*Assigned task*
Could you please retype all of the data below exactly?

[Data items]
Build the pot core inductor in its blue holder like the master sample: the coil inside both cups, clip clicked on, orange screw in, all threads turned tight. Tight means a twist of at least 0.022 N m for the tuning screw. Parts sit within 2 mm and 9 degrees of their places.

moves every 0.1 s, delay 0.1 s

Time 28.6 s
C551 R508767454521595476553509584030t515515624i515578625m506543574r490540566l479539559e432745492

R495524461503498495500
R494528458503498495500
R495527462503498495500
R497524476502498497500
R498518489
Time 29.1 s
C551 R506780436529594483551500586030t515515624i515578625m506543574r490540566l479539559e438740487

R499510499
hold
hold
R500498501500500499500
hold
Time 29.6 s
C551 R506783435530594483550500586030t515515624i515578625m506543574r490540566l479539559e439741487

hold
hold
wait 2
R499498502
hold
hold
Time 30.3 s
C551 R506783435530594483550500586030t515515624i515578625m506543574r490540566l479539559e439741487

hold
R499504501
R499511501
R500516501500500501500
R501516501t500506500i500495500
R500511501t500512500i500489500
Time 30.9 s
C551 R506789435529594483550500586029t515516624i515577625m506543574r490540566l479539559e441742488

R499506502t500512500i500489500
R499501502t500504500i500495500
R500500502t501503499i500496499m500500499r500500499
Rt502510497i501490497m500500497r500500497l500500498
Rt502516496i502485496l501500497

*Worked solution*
Build the pot core inductor in its blue holder like the master sample: the coil inside both cups, clip clicked on, orange screw in, all threads turned tight. Tight means a twist of at least 0.022 N m for the tuning screw. Parts sit within 2 mm and 9 degrees of their places.

moves every 0.1 s, delay 0.1 s

Time 28.6 s
C551 R508767454521595476553509584030t515515624i515578625m506543574r490540566l479539559e432745492

R495524461503498495500
R494528458503498495500
R495527462503498495500
R497524476502498497500
R498518489
Time 29.1 s
C551 R506780436529594483551500586030t515515624i515578625m506543574r490540566l479539559e438740487

R499510499
hold
hold
R500498501500500499500
hold
Time 29.6 s
C551 R506783435530594483550500586030t515515624i515578625m506543574r490540566l479539559e439741487

hold
hold
wait 2
R499498502
hold
hold
Time 30.3 s
C551 R506783435530594483550500586030t515515624i515578625m506543574r490540566l479539559e439741487

hold
R499504501
R499511501
R500516501500500501500
R501516501t500506500i500495500
R500511501t500512500i500489500
Time 30.9 s
C551 R506789435529594483550500586029t515516624i515577625m506543574r490540566l479539559e441742488

R499506502t500512500i500489500
R499501502t500504500i500495500
R500500502t501503499i500496499m500500499r500500499
Rt502510497i501490497m500500497r500500497l500500498
Rt502516496i502485496l501500497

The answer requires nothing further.